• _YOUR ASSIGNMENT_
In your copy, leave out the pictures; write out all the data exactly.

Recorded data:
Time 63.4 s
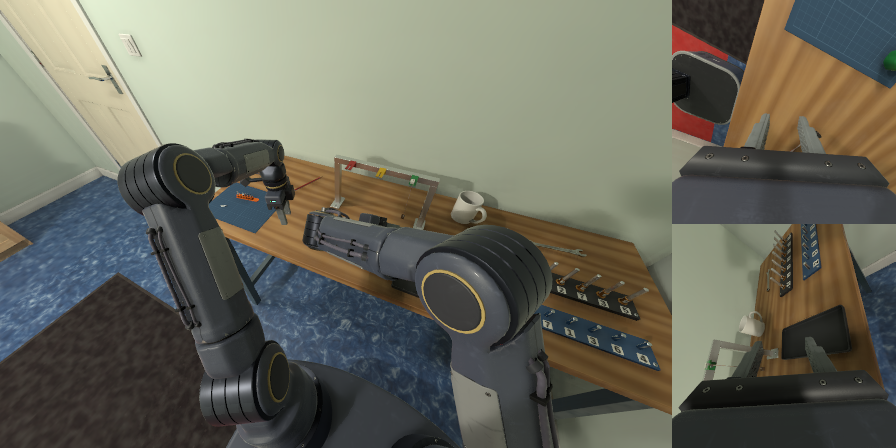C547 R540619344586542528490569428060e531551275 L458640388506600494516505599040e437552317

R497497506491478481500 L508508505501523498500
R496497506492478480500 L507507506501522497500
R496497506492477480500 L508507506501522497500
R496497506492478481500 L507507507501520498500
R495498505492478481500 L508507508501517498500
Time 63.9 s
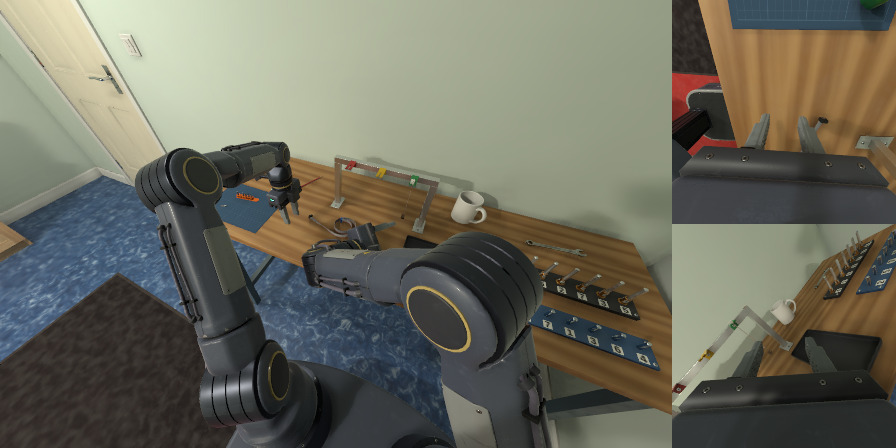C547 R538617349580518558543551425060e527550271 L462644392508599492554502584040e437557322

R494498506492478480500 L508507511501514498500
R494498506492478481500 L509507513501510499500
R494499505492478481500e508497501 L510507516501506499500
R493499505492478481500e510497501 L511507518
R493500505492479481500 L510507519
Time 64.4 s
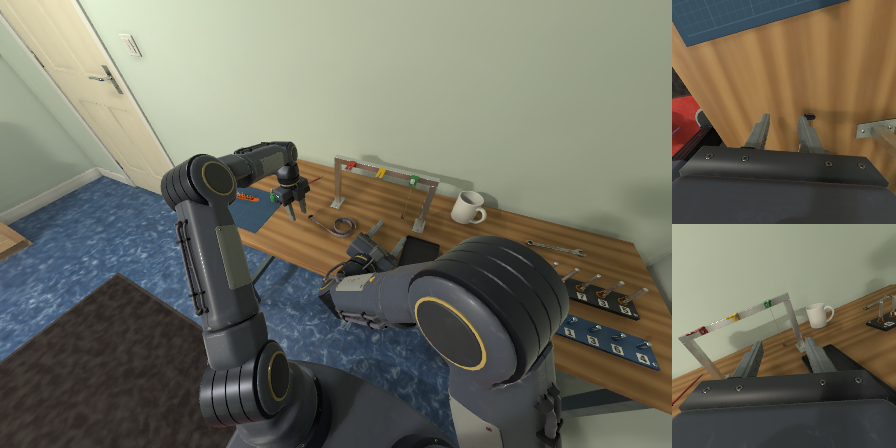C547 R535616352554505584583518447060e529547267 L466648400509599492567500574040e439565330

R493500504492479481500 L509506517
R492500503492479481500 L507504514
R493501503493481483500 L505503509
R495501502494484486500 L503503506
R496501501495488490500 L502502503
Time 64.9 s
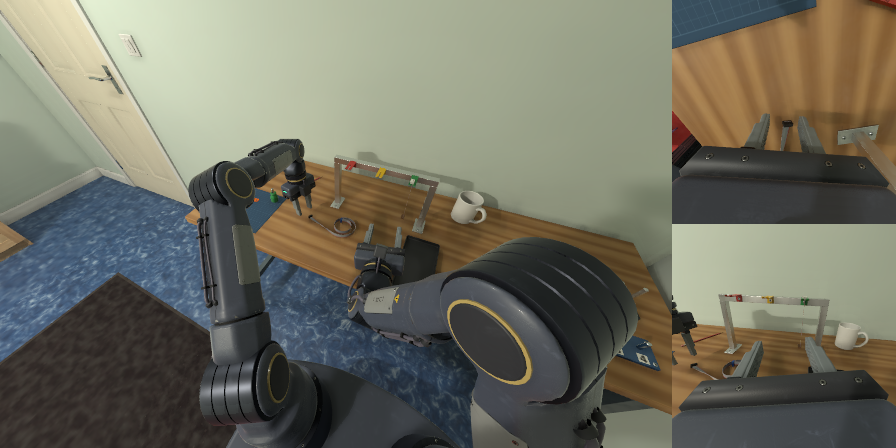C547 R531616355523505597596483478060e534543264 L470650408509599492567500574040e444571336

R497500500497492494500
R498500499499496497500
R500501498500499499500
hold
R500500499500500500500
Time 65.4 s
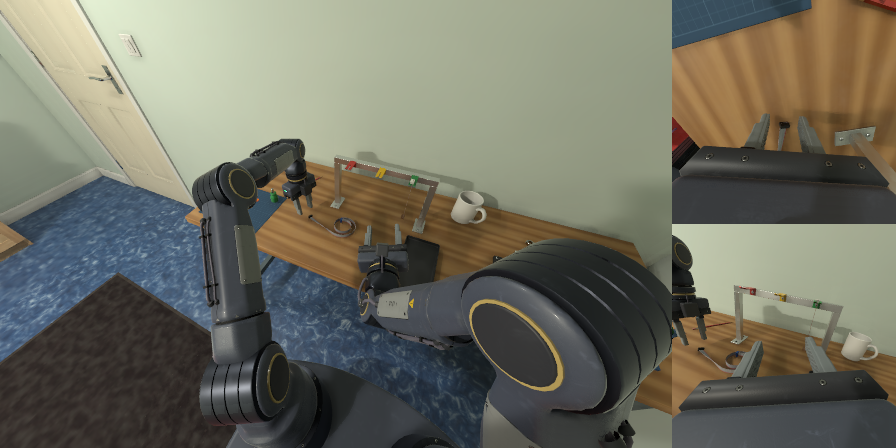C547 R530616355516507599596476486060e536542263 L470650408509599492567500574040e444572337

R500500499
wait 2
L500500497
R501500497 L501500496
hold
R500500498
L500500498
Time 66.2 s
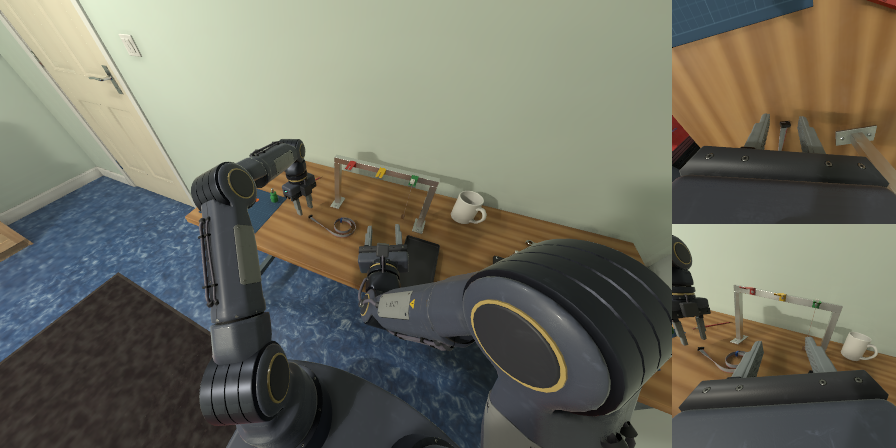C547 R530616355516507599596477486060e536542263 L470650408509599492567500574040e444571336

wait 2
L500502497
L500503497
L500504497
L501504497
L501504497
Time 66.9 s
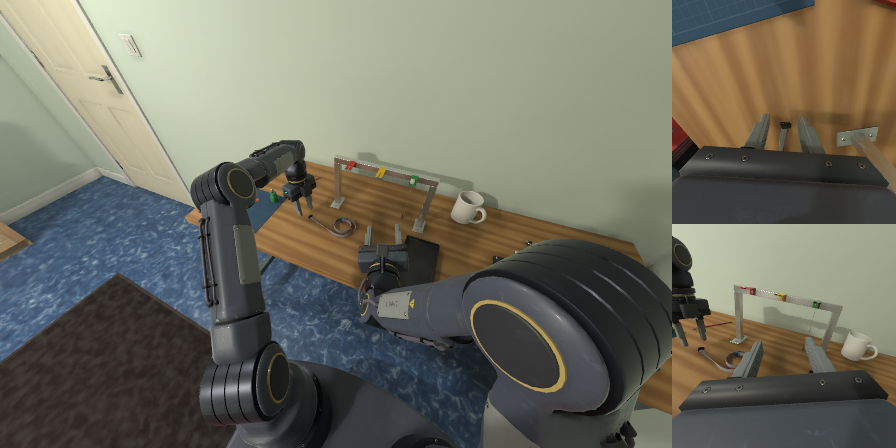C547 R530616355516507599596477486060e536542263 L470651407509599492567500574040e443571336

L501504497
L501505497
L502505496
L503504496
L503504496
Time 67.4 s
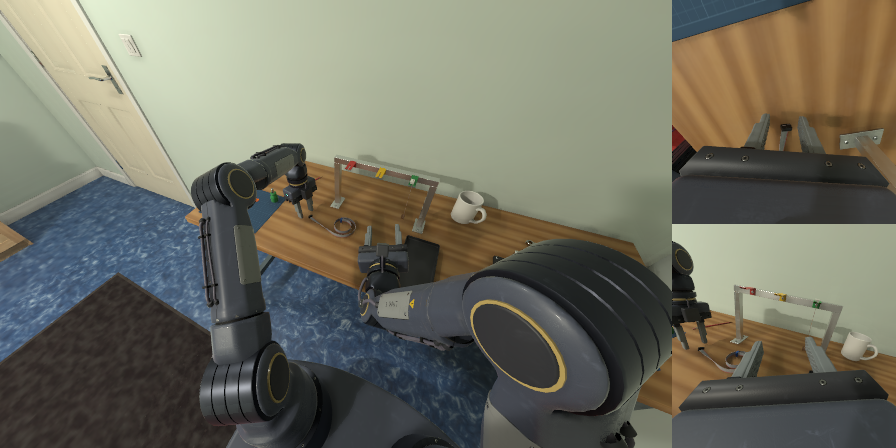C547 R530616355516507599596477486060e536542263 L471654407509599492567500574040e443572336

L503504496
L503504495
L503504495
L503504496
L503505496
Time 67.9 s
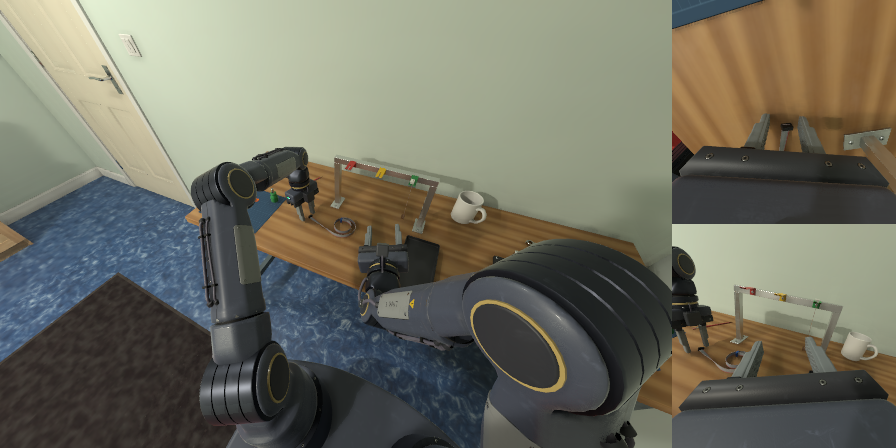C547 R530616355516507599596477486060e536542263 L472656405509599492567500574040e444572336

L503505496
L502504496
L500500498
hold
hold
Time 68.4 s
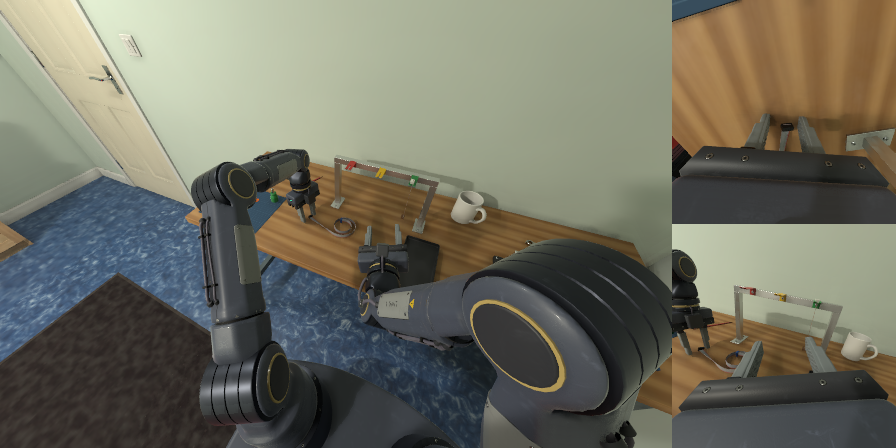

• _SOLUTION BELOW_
Time 63.4 s
C547 R540619344586542528490569428060e531551275 L458640388506600494516505599040e437552317

R497497506491478481500 L508508505501523498500
R496497506492478480500 L507507506501522497500
R496497506492477480500 L508507506501522497500
R496497506492478481500 L507507507501520498500
R495498505492478481500 L508507508501517498500
Time 63.9 s
C547 R538617349580518558543551425060e527550271 L462644392508599492554502584040e437557322

R494498506492478480500 L508507511501514498500
R494498506492478481500 L509507513501510499500
R494499505492478481500e508497501 L510507516501506499500
R493499505492478481500e510497501 L511507518
R493500505492479481500 L510507519
Time 64.4 s
C547 R535616352554505584583518447060e529547267 L466648400509599492567500574040e439565330

R493500504492479481500 L509506517
R492500503492479481500 L507504514
R493501503493481483500 L505503509
R495501502494484486500 L503503506
R496501501495488490500 L502502503
Time 64.9 s
C547 R531616355523505597596483478060e534543264 L470650408509599492567500574040e444571336

R497500500497492494500
R498500499499496497500
R500501498500499499500
hold
R500500499500500500500
Time 65.4 s
C547 R530616355516507599596476486060e536542263 L470650408509599492567500574040e444572337

R500500499
wait 2
L500500497
R501500497 L501500496
hold
R500500498
L500500498
Time 66.2 s
C547 R530616355516507599596477486060e536542263 L470650408509599492567500574040e444571336

wait 2
L500502497
L500503497
L500504497
L501504497
L501504497
Time 66.9 s
C547 R530616355516507599596477486060e536542263 L470651407509599492567500574040e443571336

L501504497
L501505497
L502505496
L503504496
L503504496
Time 67.4 s
C547 R530616355516507599596477486060e536542263 L471654407509599492567500574040e443572336

L503504496
L503504495
L503504495
L503504496
L503505496
Time 67.9 s
C547 R530616355516507599596477486060e536542263 L472656405509599492567500574040e444572336

L503505496
L502504496
L500500498
hold
hold
Time 68.4 s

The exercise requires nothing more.